“Mine!”: What I Learned About Selfishness and Assertiveness from My Toddler

mineMy son is going through the possessive, small tyrant stage. If my daughter sits on my lap, he races over, clings to my knees, and wails, “MY Mommy!” If I try to put him in the stroller so we can walk from the store to the car in less than an hour, he shrieks, “I walk!” pulls the lead noodle move, and slithers from my arms. If I am reading the Sunday New York Times, he, like a cat, will insert himself between my eyes and the page, laying across the newspaper, flipping over on top of the crumpled mess that is the Style section, and flashing a wide, toothy grin.

Apparently, my husband is going through the same stage. Once I finally have a moment to tuck my legs under me and crack open whatever book I’m reading, he pokes his head under my left arm, plunks his face between me and book, and grins like Jack Nicholson in The Shining.
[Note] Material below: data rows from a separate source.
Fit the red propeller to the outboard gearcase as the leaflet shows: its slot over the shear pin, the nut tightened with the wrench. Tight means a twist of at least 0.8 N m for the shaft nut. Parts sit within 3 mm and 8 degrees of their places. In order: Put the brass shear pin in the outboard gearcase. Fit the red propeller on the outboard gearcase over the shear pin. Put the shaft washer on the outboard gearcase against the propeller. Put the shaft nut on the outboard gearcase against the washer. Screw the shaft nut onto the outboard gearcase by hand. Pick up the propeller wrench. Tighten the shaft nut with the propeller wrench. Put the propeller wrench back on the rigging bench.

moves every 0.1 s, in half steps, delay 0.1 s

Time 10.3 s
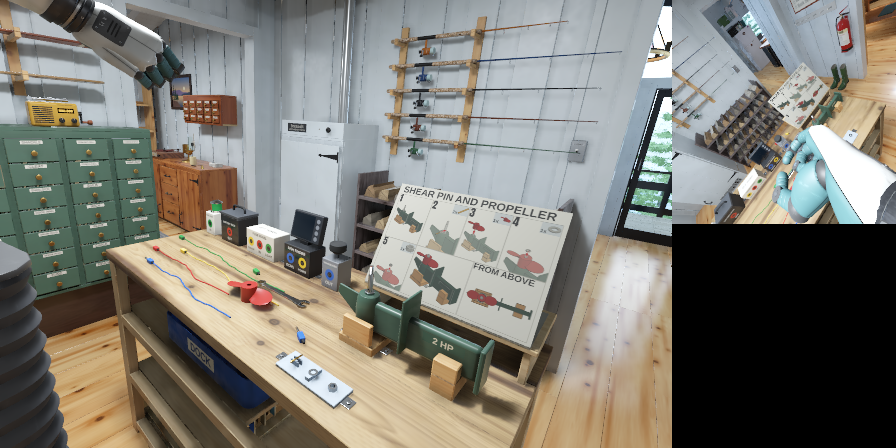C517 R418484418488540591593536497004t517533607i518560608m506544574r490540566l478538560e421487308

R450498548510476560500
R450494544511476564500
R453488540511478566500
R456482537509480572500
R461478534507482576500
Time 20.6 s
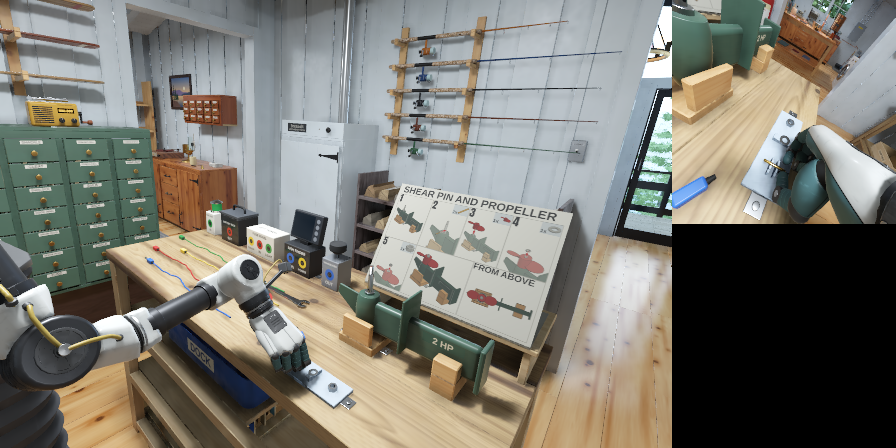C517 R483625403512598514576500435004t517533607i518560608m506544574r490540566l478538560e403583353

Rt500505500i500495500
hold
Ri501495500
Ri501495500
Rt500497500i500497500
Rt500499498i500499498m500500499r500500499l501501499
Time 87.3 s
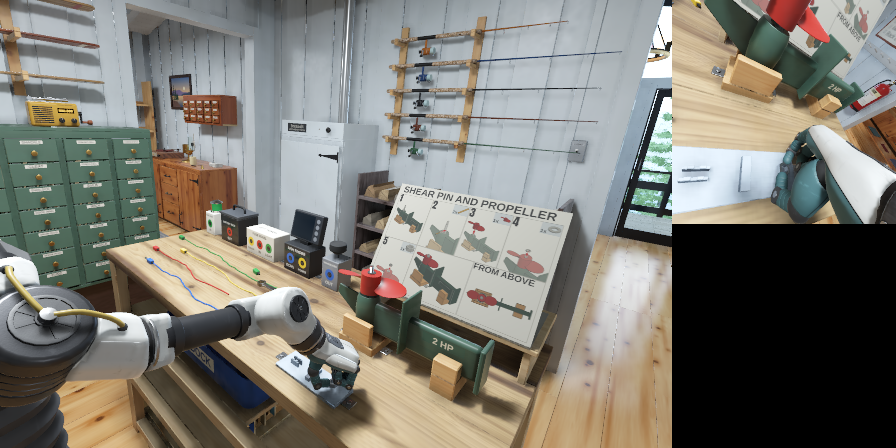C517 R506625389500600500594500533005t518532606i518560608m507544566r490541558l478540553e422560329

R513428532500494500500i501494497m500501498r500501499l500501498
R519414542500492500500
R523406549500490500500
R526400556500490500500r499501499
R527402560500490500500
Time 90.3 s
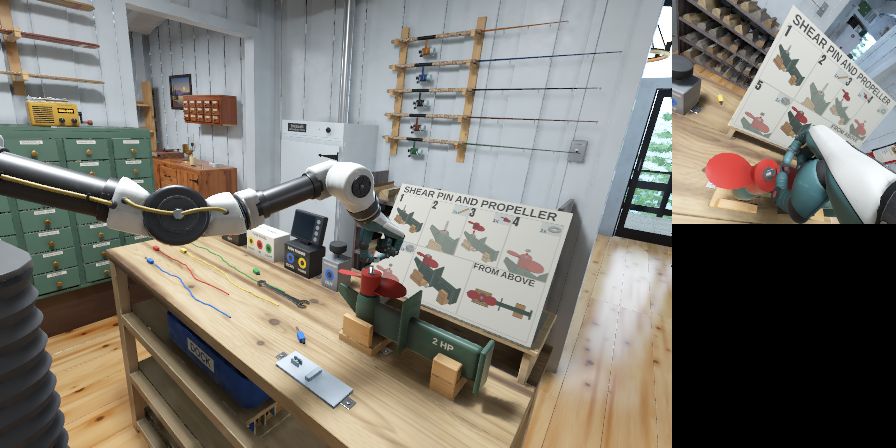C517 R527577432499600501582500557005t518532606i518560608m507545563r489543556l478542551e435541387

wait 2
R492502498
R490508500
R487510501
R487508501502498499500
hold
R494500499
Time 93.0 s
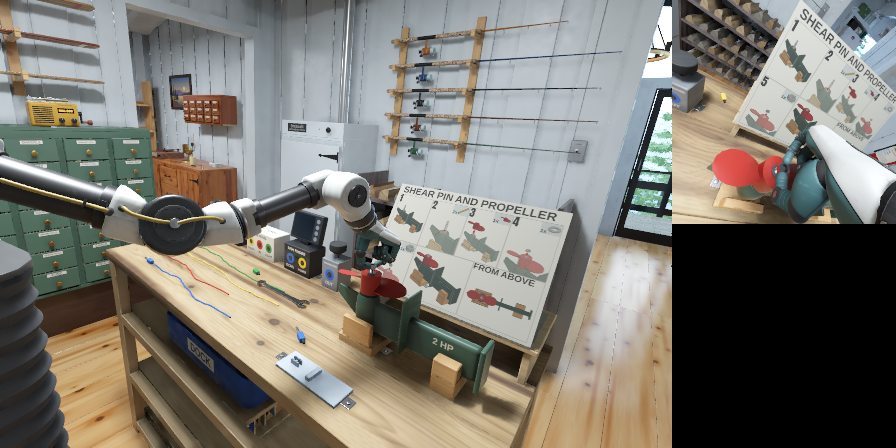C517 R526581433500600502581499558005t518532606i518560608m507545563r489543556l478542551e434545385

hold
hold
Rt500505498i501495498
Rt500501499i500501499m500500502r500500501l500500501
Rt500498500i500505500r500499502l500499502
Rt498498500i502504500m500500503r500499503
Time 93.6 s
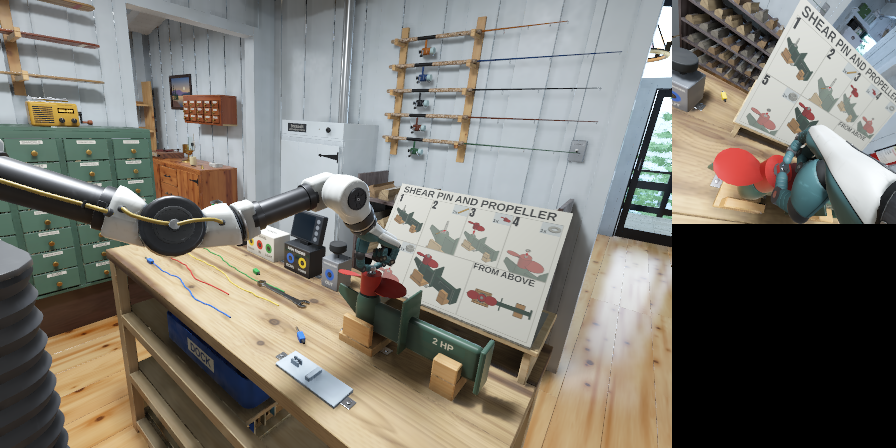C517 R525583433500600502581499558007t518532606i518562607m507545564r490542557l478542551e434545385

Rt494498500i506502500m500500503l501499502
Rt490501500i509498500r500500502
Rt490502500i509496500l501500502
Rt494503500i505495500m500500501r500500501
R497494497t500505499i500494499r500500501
“Hi,” he announces. “There’s me!”

They don’t have a problem demanding attention. They don’t stop and think, “what if I inconvenience her?” They know what they want and demand it. And I oblige. There are days I put on my exercise gear in the morning and tell myself, “I’ll go to the gym after I feed the kids, put a load of laundry in, make a grocery list…”
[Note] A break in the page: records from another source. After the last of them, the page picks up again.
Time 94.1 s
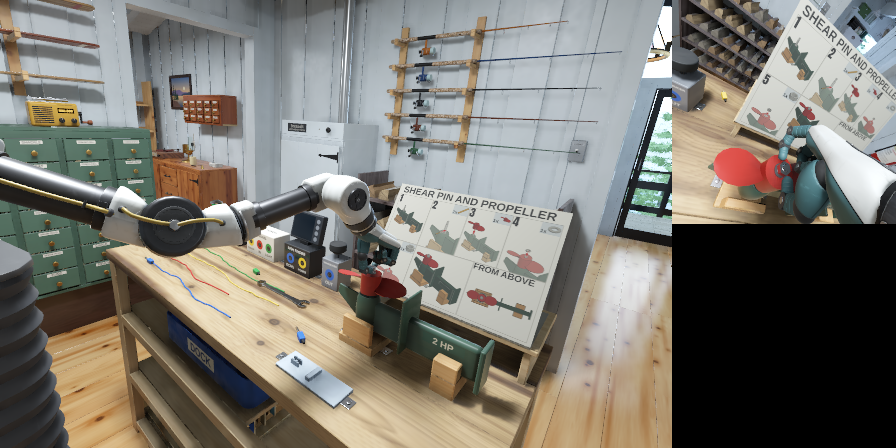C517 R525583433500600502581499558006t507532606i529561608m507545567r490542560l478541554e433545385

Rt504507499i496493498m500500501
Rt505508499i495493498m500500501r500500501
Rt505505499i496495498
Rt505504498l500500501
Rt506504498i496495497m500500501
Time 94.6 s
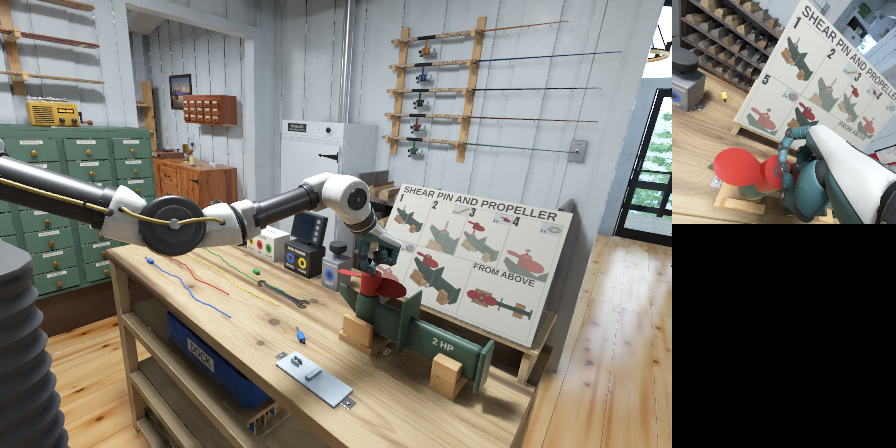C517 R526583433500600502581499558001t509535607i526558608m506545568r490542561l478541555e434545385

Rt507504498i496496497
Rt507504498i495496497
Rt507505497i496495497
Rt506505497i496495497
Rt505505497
You get the picture. A mother’s work is never done, and let’s face it: I will never get to the bottom of that List. There will always be a shoe that needs tying, a hug given, a dish to be washed. My family is oblivious to Mommy’s lack of me time, so when I snap, they rightly wonder, what’s wrong with her?

No fairy godmother will descend from the heavens and say to me, “My God, Evonne, how do you do it? You deserve the weekend off. Let me wash the dishes, watch the kids, and pick up the house while you go to yoga.” I need to take matters into my own hands.

So instead of wondering waiting until everything is done, which it never will be, I am going to take what I need.

Sunday morning yoga: Mine.

A night out with my girlfriends: Mine.

Uninterrupted reading time: Mine.

and…

What else do I need? It’s been so long since I put myself first, I’m not even sure. Does this feel familiar?